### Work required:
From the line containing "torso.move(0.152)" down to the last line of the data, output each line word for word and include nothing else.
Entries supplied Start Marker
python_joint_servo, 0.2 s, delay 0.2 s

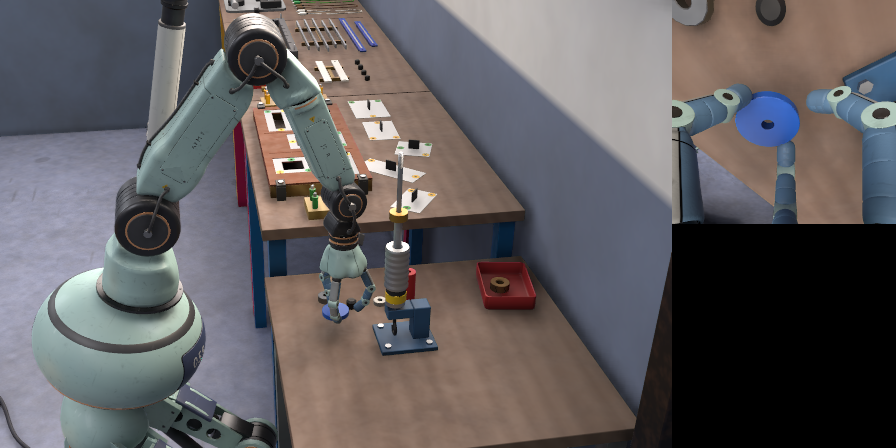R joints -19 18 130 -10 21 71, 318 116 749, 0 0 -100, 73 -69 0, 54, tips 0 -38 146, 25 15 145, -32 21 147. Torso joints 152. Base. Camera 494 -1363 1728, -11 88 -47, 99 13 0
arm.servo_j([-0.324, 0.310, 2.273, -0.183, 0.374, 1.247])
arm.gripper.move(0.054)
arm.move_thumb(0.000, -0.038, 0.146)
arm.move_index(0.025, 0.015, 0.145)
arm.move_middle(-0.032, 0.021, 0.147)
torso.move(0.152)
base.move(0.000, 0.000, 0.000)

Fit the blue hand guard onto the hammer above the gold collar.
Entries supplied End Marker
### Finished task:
torso.move(0.152)
base.move(0.000, 0.000, 0.000)

Fit the blue hand guard onto the hammer above the gold collar.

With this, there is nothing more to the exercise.